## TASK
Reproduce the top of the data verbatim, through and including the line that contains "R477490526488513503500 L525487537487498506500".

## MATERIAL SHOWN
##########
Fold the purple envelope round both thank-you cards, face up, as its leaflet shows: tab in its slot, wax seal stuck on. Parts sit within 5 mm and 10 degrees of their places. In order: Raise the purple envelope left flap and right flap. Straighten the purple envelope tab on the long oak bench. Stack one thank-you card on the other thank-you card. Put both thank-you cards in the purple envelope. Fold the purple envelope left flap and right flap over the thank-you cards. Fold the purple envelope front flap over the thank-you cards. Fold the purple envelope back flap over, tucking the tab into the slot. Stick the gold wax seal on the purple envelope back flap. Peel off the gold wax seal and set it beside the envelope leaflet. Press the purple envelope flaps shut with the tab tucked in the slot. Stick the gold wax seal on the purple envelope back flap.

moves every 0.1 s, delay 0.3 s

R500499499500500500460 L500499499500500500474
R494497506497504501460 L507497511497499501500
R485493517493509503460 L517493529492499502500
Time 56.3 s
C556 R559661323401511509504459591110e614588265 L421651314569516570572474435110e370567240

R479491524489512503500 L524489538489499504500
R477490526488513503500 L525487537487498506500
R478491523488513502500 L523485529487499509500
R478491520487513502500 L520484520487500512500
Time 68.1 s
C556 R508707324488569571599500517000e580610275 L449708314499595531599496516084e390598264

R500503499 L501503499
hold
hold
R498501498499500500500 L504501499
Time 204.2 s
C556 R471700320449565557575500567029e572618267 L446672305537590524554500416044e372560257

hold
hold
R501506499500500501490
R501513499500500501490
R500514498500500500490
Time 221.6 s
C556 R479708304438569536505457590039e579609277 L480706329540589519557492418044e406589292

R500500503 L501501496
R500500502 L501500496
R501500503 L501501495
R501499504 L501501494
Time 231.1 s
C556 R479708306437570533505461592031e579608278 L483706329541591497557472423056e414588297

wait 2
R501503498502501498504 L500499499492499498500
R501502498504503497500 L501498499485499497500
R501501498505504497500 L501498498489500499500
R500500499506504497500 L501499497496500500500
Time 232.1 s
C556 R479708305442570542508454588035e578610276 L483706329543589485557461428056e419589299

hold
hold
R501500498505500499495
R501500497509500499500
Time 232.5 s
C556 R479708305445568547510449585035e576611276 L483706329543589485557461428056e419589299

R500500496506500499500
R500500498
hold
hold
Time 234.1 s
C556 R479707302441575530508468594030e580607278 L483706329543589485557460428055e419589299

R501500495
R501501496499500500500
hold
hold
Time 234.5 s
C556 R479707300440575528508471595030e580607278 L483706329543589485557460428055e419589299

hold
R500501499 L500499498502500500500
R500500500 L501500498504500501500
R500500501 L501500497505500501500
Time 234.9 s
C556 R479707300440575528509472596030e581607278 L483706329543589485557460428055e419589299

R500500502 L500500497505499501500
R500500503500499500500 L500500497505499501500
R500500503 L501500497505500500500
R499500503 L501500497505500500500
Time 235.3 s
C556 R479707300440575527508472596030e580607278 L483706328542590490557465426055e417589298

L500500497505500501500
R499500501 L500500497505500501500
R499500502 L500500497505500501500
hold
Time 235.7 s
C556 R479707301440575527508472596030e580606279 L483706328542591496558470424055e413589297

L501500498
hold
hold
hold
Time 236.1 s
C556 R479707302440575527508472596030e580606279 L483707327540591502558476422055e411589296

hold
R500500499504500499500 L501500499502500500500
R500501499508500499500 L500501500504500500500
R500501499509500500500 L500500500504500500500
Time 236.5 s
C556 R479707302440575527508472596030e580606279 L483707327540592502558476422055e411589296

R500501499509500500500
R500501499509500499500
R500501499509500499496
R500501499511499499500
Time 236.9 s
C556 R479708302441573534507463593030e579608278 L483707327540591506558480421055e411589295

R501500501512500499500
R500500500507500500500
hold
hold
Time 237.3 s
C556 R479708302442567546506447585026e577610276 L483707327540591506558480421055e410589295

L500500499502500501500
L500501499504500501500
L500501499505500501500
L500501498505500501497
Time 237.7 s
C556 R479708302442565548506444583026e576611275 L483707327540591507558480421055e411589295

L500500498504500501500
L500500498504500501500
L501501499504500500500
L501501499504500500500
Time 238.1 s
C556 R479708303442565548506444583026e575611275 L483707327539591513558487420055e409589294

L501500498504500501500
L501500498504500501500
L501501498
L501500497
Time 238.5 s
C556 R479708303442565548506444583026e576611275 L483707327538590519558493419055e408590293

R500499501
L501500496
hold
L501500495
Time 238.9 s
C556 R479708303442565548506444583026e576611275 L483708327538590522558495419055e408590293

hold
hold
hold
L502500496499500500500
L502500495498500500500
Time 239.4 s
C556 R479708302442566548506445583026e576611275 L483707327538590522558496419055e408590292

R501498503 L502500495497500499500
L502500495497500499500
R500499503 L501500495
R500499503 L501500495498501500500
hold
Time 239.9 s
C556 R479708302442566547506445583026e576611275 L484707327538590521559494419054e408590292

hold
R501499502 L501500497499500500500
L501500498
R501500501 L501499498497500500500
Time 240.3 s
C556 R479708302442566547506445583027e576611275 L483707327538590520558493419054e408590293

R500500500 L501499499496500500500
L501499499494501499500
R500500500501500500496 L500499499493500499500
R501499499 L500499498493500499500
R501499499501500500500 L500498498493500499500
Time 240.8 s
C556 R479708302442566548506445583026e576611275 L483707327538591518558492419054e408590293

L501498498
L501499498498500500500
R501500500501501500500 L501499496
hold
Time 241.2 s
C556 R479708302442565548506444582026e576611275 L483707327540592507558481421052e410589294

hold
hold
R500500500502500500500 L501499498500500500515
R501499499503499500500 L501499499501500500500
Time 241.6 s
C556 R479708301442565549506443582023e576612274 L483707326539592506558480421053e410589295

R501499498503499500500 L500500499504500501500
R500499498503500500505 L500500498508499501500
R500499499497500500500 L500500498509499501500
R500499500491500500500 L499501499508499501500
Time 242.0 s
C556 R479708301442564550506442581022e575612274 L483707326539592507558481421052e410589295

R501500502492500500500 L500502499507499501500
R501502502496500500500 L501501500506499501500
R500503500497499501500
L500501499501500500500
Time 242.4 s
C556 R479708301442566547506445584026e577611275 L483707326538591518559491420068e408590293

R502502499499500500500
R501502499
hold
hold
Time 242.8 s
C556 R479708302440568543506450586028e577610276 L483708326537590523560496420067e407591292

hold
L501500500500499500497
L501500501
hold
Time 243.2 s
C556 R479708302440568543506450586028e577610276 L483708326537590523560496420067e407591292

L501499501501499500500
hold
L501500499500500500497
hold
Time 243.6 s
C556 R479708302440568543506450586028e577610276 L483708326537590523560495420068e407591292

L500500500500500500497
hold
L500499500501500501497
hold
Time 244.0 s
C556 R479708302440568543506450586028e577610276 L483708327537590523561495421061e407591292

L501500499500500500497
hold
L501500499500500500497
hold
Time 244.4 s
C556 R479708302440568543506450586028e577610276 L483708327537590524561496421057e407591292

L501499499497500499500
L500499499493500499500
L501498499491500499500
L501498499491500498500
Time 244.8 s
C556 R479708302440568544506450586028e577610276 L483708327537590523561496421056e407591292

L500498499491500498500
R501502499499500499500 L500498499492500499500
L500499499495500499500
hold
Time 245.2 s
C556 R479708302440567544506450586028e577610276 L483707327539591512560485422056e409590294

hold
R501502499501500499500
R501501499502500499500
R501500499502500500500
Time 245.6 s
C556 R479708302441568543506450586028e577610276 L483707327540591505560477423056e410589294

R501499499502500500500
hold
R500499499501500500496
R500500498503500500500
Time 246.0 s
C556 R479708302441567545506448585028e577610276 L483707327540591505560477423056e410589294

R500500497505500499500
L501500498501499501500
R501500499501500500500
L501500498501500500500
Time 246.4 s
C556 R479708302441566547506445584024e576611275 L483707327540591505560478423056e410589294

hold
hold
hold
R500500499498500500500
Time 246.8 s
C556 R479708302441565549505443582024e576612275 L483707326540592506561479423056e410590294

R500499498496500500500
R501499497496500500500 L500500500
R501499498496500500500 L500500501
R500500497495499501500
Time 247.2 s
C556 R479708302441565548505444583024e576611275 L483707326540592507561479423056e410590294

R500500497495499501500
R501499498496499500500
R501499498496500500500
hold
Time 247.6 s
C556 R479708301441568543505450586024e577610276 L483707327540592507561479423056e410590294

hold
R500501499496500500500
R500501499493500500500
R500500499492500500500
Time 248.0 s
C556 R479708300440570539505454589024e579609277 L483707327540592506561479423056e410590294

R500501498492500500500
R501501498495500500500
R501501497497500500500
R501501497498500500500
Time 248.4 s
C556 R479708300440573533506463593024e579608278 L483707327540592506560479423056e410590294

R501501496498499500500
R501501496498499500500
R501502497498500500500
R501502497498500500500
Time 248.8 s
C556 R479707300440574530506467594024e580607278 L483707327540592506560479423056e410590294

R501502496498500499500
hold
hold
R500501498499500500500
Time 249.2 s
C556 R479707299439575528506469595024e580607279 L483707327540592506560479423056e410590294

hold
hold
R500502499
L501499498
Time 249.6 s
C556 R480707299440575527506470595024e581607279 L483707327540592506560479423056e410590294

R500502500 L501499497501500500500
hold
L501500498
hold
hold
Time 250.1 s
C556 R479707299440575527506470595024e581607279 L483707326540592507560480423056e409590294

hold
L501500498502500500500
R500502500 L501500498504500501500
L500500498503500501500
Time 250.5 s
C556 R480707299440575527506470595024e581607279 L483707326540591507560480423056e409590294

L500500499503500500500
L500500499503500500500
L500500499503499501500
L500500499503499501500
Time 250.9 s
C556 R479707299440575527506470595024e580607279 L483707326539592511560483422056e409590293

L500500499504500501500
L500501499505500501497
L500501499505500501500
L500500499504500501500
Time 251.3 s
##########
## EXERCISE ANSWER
Fold the purple envelope round both thank-you cards, face up, as its leaflet shows: tab in its slot, wax seal stuck on. Parts sit within 5 mm and 10 degrees of their places. In order: Raise the purple envelope left flap and right flap. Straighten the purple envelope tab on the long oak bench. Stack one thank-you card on the other thank-you card. Put both thank-you cards in the purple envelope. Fold the purple envelope left flap and right flap over the thank-you cards. Fold the purple envelope front flap over the thank-you cards. Fold the purple envelope back flap over, tucking the tab into the slot. Stick the gold wax seal on the purple envelope back flap. Peel off the gold wax seal and set it beside the envelope leaflet. Press the purple envelope flaps shut with the tab tucked in the slot. Stick the gold wax seal on the purple envelope back flap.

moves every 0.1 s, delay 0.3 s

R500499499500500500460 L500499499500500500474
R494497506497504501460 L507497511497499501500
R485493517493509503460 L517493529492499502500
Time 56.3 s
C556 R559661323401511509504459591110e614588265 L421651314569516570572474435110e370567240

R479491524489512503500 L524489538489499504500
R477490526488513503500 L525487537487498506500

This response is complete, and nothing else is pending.